For the small minority who want to devote the rest of their lives to Torah academia and research, I say, “Good on you, mate!” If they earn an independent income or have a patron who values their study and wants to support it… well, why not? And why is it anyone else’s business?
Ralph Leighton is one of my oldest and dearest friends. We were kids together in Glasgow. He was from a passionately Reform Jewish family but we were and are very close despite our worldview being hugely different. Today Ralph is a university professor in the UK and a communist. We still remain very close. He wrote me the following:
The reporting over here of these events has troubled me greatly.
I don’t want to get into the “These people are all crooks” stuff. I regard anyone who dodges tax, pays “under the counter,” etc., to be a crook – so that’s possibly close to everyone, me included.
I haven’t been able to get my head around the focus on the accused people’s religion.
Trump’s alleged financial jiggery-pokery hasn’t been couched in terms of “the Christian Donald Trump” nor was Watergate stated to be perpetrated by “the Christian R M Nixon.”
I would not allege that the religion of any of these people contributed to their conduct, and I can’t see how being Jewish contributed to the alleged actions of the people in Lakewood.
In the aftermath of the recent terrorist attacks in the UK, the media bent over backward not to say the word “Muslim.” Former president Obama always did the same. Mind you, there is justification for this sensitivity. It would be unjust to brand all Muslims guilty of the outrages because of a shared faith or race.
The problem is, there is not the slightest sign of such sensitivity where Jews are concerned. For non-Jewish anti Semites, all Jews are equally guilty of the alleged crimes of any Jew. For many non-haredi Jews, due process of law is an irrelevance. The Lakewood people are already guilty and all haredi Jews are, too.
Let me be clear here.

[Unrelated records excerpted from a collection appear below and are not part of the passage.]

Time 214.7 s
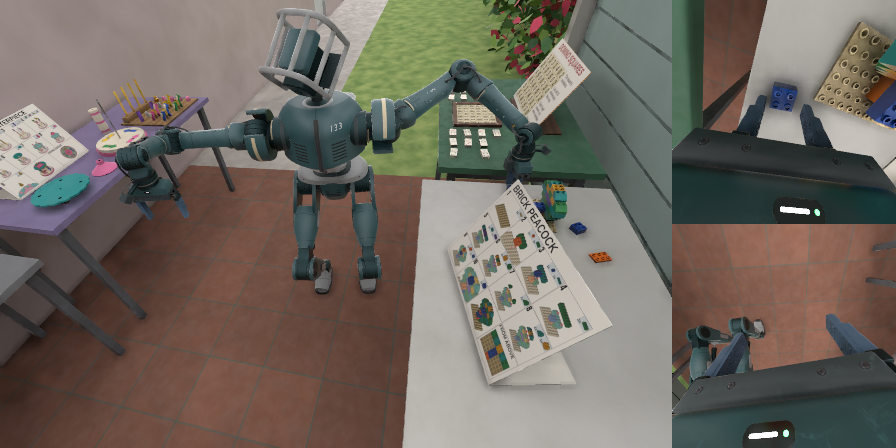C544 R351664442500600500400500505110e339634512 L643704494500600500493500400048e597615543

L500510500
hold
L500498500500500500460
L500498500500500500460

I haven’t a clue if the people arrested are innocent or guilty. And I certainly agree that even an accusation of guilt is worrying in and of itself.
I also believe that the Lakewood community, like all such communities, should always bear in mind that we are in exile and have a constant duty of Kiddush Hashem (reflecting honor to God) and being loyal and outstanding citizens.
I recently translated and published the Shaar HaBitachon of the Chovos Halevovos. I did so because I believe passionately in the book and its message. Part of that message is not striving for material success that is indistinguishable from material excess.
All these issues (and many more) have been thrown onto center stage by these arrests. They demand a proper and appropriate response.
Statements by Rabbi Aaron Kotler and the Lakewood Vaad, or community council, confirm that this is precisely what is happening.
In the meantime, with guilt or innocence in these matters not having been established, many Jews – the sort of people I like and often speak for – have displayed a profoundly preexisting prejudice against haredi Jews. This has led them to say and allege things that one expects to hear from the vilest anti-Semites.
Those concerned that their outlook may indeed reflect the oldest hatred of all should consider the things they’ve written and said in light of the old duck test: “If it looks like a duck, swims like a duck, and quacks like a duck, then it probably is a duck.”
No less a figure than the late anti-Orthodox Israeli politician Shulamit Aloni once said that in Israeli society, the haredi Jew has taken the place of the reviled “Jew” in general society.
It seems that, too frequently, this is true in American Jewish and non-Jewish society as well.